Des produits alimentaires achetés par la Banque alimentaire d'Edmonton
Plusieurs banques alimentaires amassent jusqu’à 50% de leurs dons pour toute l’année pendant les mois de novembre et décembre. Photo: Radio-Canada / Laurent Pirot
Radio-Canada

La banque alimentaire d'Edmonton n'a recueilli que 50 % des dons en argent et en nourriture qu'elle espère amasser pendant la période des fêtes. Comme de nombreux autres en Alberta, l'organisme qui aide les plus démunis fait face à une hausse de la demande depuis quelques années.

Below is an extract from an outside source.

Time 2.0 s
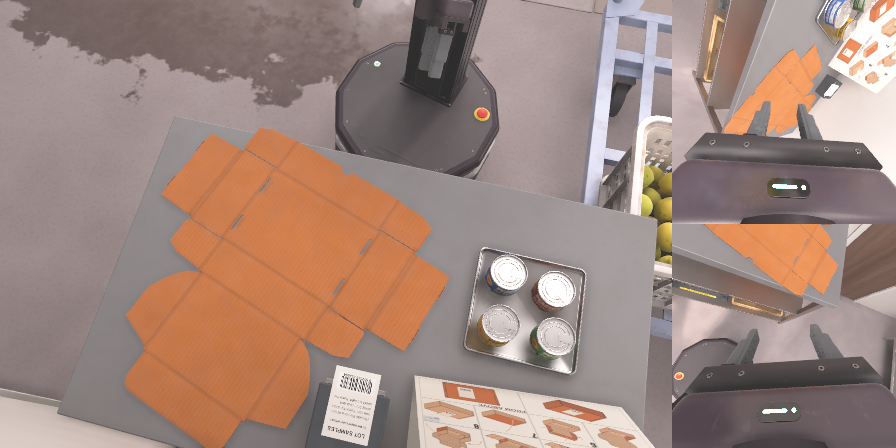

La banque alimentaire espérait amasser 350 000 kg de nourriture et 1,8 million de dollars en argent, mais ses espoirs s’amenuisent de jour en jour en raison du ralentissement économique constaté dans la province.

L’organisme aide 22 000 personnes chaque mois, soit moitié plus qu’en 2015, selon sa porte-parole, Tamaison Bencz-Knight : « Nous sommes un peu comme un baromètre de l’économie. Dès 2014, on a commencé à voir les effets du ralentissement de l’économie et on en ressent encore les effets. »

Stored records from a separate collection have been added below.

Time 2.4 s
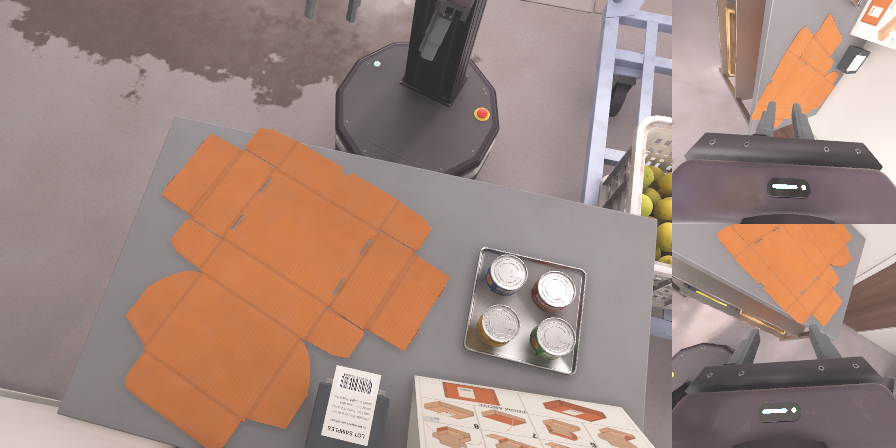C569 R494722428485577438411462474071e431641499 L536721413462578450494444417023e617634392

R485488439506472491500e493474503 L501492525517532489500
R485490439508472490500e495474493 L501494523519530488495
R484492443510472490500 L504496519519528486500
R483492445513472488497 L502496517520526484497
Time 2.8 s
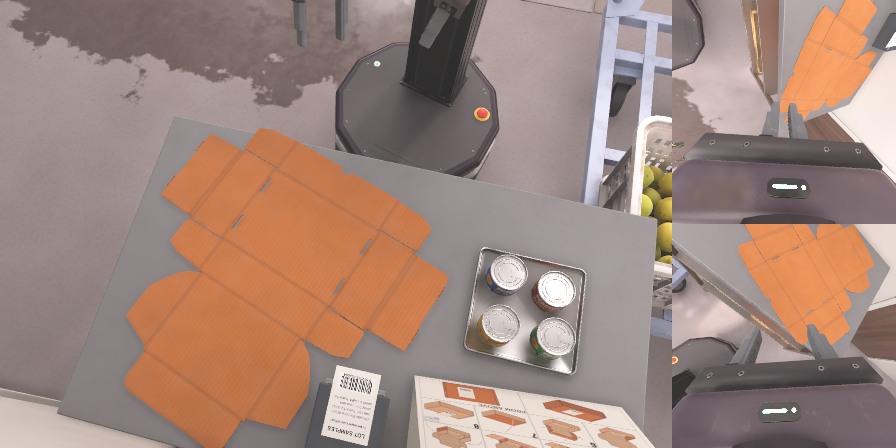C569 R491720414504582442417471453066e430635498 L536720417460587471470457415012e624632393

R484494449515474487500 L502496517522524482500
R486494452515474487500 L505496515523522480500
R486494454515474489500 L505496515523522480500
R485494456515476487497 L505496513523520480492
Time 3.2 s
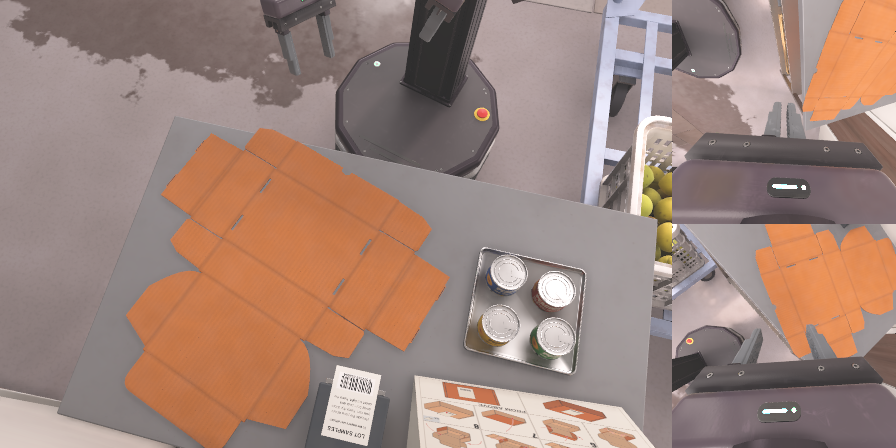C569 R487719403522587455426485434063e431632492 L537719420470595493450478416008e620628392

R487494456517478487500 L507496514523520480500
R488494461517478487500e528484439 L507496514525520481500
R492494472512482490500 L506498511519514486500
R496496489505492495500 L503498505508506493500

Tamaison Bencz-Knight en entrevue dans l'entrepôt de la banque alimentaire.La porte-parole de la banque alimentaire d'Edmonton, Tamaison Bencz-Knight. Photo : Radio-Canada

La campagne de financement de l'organisme cible toutefois les dons individuels qui ne représentent que de 20 % à 30 % de l’ensemble des dons recueillis par la banque alimentaire. Comme pour la majorité des grandes banques alimentaires au Canada, la plupart des dons proviennent de l’industrie de l’alimentation, qu’il s’agisse de grossistes, de chaînes d’épiceries ou de restaurants.

La période des fêtes est cruciale pour les banques alimentaires qui peuvent amasser en novembre et décembre jusqu’à 50 % de leurs dons pour toute l’année.

Quand les lumières de Noël s'éteignent, les gens oublient les banques alimentaires, mais la faim ne prend pas de vacances.

Tamaison Bencz-Knight, porte-parole de la banque alimentaire d’Edmonton

Aller aux sources

Les banques alimentaires sont souvent les premières à sentir les effets des difficultés économiques et les derniers à s’en sortir quand la croissance reprend. « Ça ne prend qu’une ou deux choses comme une augmentation de loyer pour pousser quelqu’un à visiter une banque alimentaire », explique la directrice de l’Association des banques alimentaires de l’Alberta, Stephanie Walsh-Rigby.

Certaines banques alimentaires ont selon elle décidé de s’attaquer aux sources du problème pour tenter de réduire la demande pour l’aide alimentaire.

Ces nouvelles initiatives comprennent des services comme des cours de cuisine, des cours de finance ou des ateliers de rédaction de curriculum vitæ.

Une douzaine de banques alimentaires offrent ce genre de service en Alberta, selon Stephanie Walsh-Rigby.